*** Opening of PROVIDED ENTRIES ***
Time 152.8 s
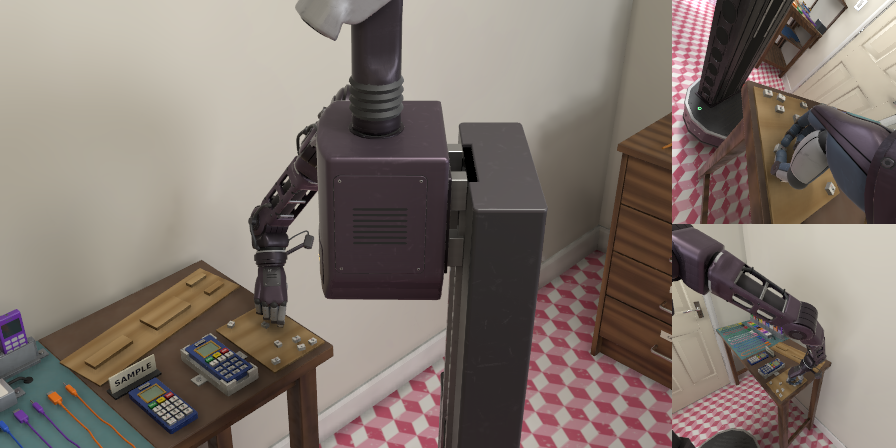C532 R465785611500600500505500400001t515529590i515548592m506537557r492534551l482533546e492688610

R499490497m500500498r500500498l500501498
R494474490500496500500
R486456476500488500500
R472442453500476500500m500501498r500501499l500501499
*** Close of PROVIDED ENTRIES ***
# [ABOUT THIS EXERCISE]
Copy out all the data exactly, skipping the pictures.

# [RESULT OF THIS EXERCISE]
Time 152.8 s
C532 R465785611500600500505500400001t515529590i515548592m506537557r492534551l482533546e492688610

R499490497m500500498r500500498l500501498
R494474490500496500500
R486456476500488500500
R472442453500476500500m500501498r500501499l500501499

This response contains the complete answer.